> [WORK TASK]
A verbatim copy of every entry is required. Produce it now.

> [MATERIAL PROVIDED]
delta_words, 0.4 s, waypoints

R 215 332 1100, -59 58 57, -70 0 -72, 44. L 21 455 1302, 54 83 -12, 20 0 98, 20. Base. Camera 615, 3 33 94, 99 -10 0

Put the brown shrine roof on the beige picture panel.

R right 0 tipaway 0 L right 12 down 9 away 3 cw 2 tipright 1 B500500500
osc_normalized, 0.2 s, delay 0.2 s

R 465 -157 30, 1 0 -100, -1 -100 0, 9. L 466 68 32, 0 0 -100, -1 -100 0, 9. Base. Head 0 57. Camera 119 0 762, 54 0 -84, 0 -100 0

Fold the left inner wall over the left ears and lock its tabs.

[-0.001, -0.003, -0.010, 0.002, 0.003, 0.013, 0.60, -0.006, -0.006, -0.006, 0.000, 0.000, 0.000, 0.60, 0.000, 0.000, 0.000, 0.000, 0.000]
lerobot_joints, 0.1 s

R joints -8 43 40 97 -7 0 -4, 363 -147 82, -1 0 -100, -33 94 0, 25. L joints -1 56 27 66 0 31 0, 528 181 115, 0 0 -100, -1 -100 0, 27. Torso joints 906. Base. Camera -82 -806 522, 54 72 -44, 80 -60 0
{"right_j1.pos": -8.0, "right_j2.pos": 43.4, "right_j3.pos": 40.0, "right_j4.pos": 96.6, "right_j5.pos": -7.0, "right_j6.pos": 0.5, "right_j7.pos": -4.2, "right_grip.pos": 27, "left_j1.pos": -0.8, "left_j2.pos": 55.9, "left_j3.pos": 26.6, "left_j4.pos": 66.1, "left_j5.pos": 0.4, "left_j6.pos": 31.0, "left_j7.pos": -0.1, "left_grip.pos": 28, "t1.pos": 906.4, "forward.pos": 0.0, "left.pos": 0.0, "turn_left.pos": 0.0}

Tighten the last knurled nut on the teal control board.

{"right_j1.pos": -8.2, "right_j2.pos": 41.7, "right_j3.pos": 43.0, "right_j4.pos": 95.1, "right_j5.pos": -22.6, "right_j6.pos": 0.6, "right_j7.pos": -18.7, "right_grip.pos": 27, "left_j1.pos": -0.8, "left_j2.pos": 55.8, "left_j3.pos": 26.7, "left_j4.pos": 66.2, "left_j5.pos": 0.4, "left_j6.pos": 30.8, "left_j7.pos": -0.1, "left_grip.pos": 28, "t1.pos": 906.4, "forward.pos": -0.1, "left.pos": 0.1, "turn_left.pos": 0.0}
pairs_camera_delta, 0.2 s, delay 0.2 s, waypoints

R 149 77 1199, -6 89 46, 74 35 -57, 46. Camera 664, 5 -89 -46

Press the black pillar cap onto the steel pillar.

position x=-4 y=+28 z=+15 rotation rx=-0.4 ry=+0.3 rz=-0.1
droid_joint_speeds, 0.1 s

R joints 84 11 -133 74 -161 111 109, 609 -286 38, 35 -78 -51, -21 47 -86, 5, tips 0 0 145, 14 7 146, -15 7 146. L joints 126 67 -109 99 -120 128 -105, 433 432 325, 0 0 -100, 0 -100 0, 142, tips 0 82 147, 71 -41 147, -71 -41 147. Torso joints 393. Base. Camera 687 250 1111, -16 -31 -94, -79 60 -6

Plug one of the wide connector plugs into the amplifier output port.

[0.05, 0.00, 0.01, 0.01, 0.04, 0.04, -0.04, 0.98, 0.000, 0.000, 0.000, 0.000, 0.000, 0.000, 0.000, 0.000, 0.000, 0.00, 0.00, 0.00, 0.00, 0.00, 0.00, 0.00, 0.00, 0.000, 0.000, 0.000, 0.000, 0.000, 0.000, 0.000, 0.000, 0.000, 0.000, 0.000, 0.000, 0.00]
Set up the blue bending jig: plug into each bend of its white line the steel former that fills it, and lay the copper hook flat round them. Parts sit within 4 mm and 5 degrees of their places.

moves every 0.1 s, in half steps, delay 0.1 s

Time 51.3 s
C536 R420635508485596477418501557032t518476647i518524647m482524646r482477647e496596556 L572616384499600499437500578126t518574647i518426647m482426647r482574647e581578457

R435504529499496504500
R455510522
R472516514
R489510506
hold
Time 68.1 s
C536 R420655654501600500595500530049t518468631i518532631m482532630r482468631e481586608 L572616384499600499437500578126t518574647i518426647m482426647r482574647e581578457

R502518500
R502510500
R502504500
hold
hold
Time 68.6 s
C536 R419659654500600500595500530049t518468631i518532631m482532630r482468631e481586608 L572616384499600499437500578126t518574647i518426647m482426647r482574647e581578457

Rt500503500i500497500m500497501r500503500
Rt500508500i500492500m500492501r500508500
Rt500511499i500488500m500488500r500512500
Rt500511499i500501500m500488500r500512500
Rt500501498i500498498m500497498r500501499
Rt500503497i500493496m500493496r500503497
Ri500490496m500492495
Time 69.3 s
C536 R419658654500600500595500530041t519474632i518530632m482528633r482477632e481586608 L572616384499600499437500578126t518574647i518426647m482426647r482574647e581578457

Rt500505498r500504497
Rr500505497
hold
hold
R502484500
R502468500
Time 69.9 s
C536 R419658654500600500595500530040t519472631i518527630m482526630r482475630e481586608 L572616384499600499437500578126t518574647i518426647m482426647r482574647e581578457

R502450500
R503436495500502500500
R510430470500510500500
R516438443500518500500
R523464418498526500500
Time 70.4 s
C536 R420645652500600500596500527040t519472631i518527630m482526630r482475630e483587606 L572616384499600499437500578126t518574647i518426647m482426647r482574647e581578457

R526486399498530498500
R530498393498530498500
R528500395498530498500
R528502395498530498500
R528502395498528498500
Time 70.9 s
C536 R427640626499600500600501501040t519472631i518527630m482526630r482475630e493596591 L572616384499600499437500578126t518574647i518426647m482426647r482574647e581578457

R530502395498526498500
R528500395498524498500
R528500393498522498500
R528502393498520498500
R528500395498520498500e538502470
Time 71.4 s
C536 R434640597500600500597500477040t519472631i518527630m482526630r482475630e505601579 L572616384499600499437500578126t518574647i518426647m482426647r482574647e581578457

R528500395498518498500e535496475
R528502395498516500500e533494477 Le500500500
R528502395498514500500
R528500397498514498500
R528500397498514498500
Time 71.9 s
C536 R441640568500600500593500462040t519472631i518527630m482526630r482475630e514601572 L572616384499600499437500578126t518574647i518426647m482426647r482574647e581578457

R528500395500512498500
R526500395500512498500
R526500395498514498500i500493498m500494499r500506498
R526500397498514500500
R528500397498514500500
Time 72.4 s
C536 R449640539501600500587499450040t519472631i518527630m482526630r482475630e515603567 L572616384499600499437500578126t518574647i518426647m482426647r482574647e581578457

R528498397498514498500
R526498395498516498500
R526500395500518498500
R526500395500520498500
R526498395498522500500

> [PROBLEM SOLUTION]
delta_words, 0.4 s, waypoints

R 215 332 1100, -59 58 57, -70 0 -72, 44. L 21 455 1302, 54 83 -12, 20 0 98, 20. Base. Camera 615, 3 33 94, 99 -10 0

Put the brown shrine roof on the beige picture panel.

R right 0 tipaway 0 L right 12 down 9 away 3 cw 2 tipright 1 B500500500
osc_normalized, 0.2 s, delay 0.2 s

R 465 -157 30, 1 0 -100, -1 -100 0, 9. L 466 68 32, 0 0 -100, -1 -100 0, 9. Base. Head 0 57. Camera 119 0 762, 54 0 -84, 0 -100 0

Fold the left inner wall over the left ears and lock its tabs.

[-0.001, -0.003, -0.010, 0.002, 0.003, 0.013, 0.60, -0.006, -0.006, -0.006, 0.000, 0.000, 0.000, 0.60, 0.000, 0.000, 0.000, 0.000, 0.000]
lerobot_joints, 0.1 s

R joints -8 43 40 97 -7 0 -4, 363 -147 82, -1 0 -100, -33 94 0, 25. L joints -1 56 27 66 0 31 0, 528 181 115, 0 0 -100, -1 -100 0, 27. Torso joints 906. Base. Camera -82 -806 522, 54 72 -44, 80 -60 0
{"right_j1.pos": -8.0, "right_j2.pos": 43.4, "right_j3.pos": 40.0, "right_j4.pos": 96.6, "right_j5.pos": -7.0, "right_j6.pos": 0.5, "right_j7.pos": -4.2, "right_grip.pos": 27, "left_j1.pos": -0.8, "left_j2.pos": 55.9, "left_j3.pos": 26.6, "left_j4.pos": 66.1, "left_j5.pos": 0.4, "left_j6.pos": 31.0, "left_j7.pos": -0.1, "left_grip.pos": 28, "t1.pos": 906.4, "forward.pos": 0.0, "left.pos": 0.0, "turn_left.pos": 0.0}

Tighten the last knurled nut on the teal control board.

{"right_j1.pos": -8.2, "right_j2.pos": 41.7, "right_j3.pos": 43.0, "right_j4.pos": 95.1, "right_j5.pos": -22.6, "right_j6.pos": 0.6, "right_j7.pos": -18.7, "right_grip.pos": 27, "left_j1.pos": -0.8, "left_j2.pos": 55.8, "left_j3.pos": 26.7, "left_j4.pos": 66.2, "left_j5.pos": 0.4, "left_j6.pos": 30.8, "left_j7.pos": -0.1, "left_grip.pos": 28, "t1.pos": 906.4, "forward.pos": -0.1, "left.pos": 0.1, "turn_left.pos": 0.0}
pairs_camera_delta, 0.2 s, delay 0.2 s, waypoints

R 149 77 1199, -6 89 46, 74 35 -57, 46. Camera 664, 5 -89 -46

Press the black pillar cap onto the steel pillar.

position x=-4 y=+28 z=+15 rotation rx=-0.4 ry=+0.3 rz=-0.1
droid_joint_speeds, 0.1 s

R joints 84 11 -133 74 -161 111 109, 609 -286 38, 35 -78 -51, -21 47 -86, 5, tips 0 0 145, 14 7 146, -15 7 146. L joints 126 67 -109 99 -120 128 -105, 433 432 325, 0 0 -100, 0 -100 0, 142, tips 0 82 147, 71 -41 147, -71 -41 147. Torso joints 393. Base. Camera 687 250 1111, -16 -31 -94, -79 60 -6

Plug one of the wide connector plugs into the amplifier output port.

[0.05, 0.00, 0.01, 0.01, 0.04, 0.04, -0.04, 0.98, 0.000, 0.000, 0.000, 0.000, 0.000, 0.000, 0.000, 0.000, 0.000, 0.00, 0.00, 0.00, 0.00, 0.00, 0.00, 0.00, 0.00, 0.000, 0.000, 0.000, 0.000, 0.000, 0.000, 0.000, 0.000, 0.000, 0.000, 0.000, 0.000, 0.00]
Set up the blue bending jig: plug into each bend of its white line the steel former that fills it, and lay the copper hook flat round them. Parts sit within 4 mm and 5 degrees of their places.

moves every 0.1 s, in half steps, delay 0.1 s

Time 51.3 s
C536 R420635508485596477418501557032t518476647i518524647m482524646r482477647e496596556 L572616384499600499437500578126t518574647i518426647m482426647r482574647e581578457

R435504529499496504500
R455510522
R472516514
R489510506
hold
Time 68.1 s
C536 R420655654501600500595500530049t518468631i518532631m482532630r482468631e481586608 L572616384499600499437500578126t518574647i518426647m482426647r482574647e581578457

R502518500
R502510500
R502504500
hold
hold
Time 68.6 s
C536 R419659654500600500595500530049t518468631i518532631m482532630r482468631e481586608 L572616384499600499437500578126t518574647i518426647m482426647r482574647e581578457

Rt500503500i500497500m500497501r500503500
Rt500508500i500492500m500492501r500508500
Rt500511499i500488500m500488500r500512500
Rt500511499i500501500m500488500r500512500
Rt500501498i500498498m500497498r500501499
Rt500503497i500493496m500493496r500503497
Ri500490496m500492495
Time 69.3 s
C536 R419658654500600500595500530041t519474632i518530632m482528633r482477632e481586608 L572616384499600499437500578126t518574647i518426647m482426647r482574647e581578457

Rt500505498r500504497
Rr500505497
hold
hold
R502484500
R502468500
Time 69.9 s
C536 R419658654500600500595500530040t519472631i518527630m482526630r482475630e481586608 L572616384499600499437500578126t518574647i518426647m482426647r482574647e581578457

R502450500
R503436495500502500500
R510430470500510500500
R516438443500518500500
R523464418498526500500
Time 70.4 s
C536 R420645652500600500596500527040t519472631i518527630m482526630r482475630e483587606 L572616384499600499437500578126t518574647i518426647m482426647r482574647e581578457

R526486399498530498500
R530498393498530498500
R528500395498530498500
R528502395498530498500
R528502395498528498500
Time 70.9 s
C536 R427640626499600500600501501040t519472631i518527630m482526630r482475630e493596591 L572616384499600499437500578126t518574647i518426647m482426647r482574647e581578457

R530502395498526498500
R528500395498524498500
R528500393498522498500
R528502393498520498500
R528500395498520498500e538502470
Time 71.4 s
C536 R434640597500600500597500477040t519472631i518527630m482526630r482475630e505601579 L572616384499600499437500578126t518574647i518426647m482426647r482574647e581578457

R528500395498518498500e535496475
R528502395498516500500e533494477 Le500500500
R528502395498514500500
R528500397498514498500
R528500397498514498500
Time 71.9 s
C536 R441640568500600500593500462040t519472631i518527630m482526630r482475630e514601572 L572616384499600499437500578126t518574647i518426647m482426647r482574647e581578457

R528500395500512498500
R526500395500512498500
R526500395498514498500i500493498m500494499r500506498
R526500397498514500500
R528500397498514500500
Time 72.4 s
C536 R449640539501600500587499450040t519472631i518527630m482526630r482475630e515603567 L572616384499600499437500578126t518574647i518426647m482426647r482574647e581578457

R528498397498514498500
R526498395498516498500
R526500395500518498500
R526500395500520498500
R526498395498522500500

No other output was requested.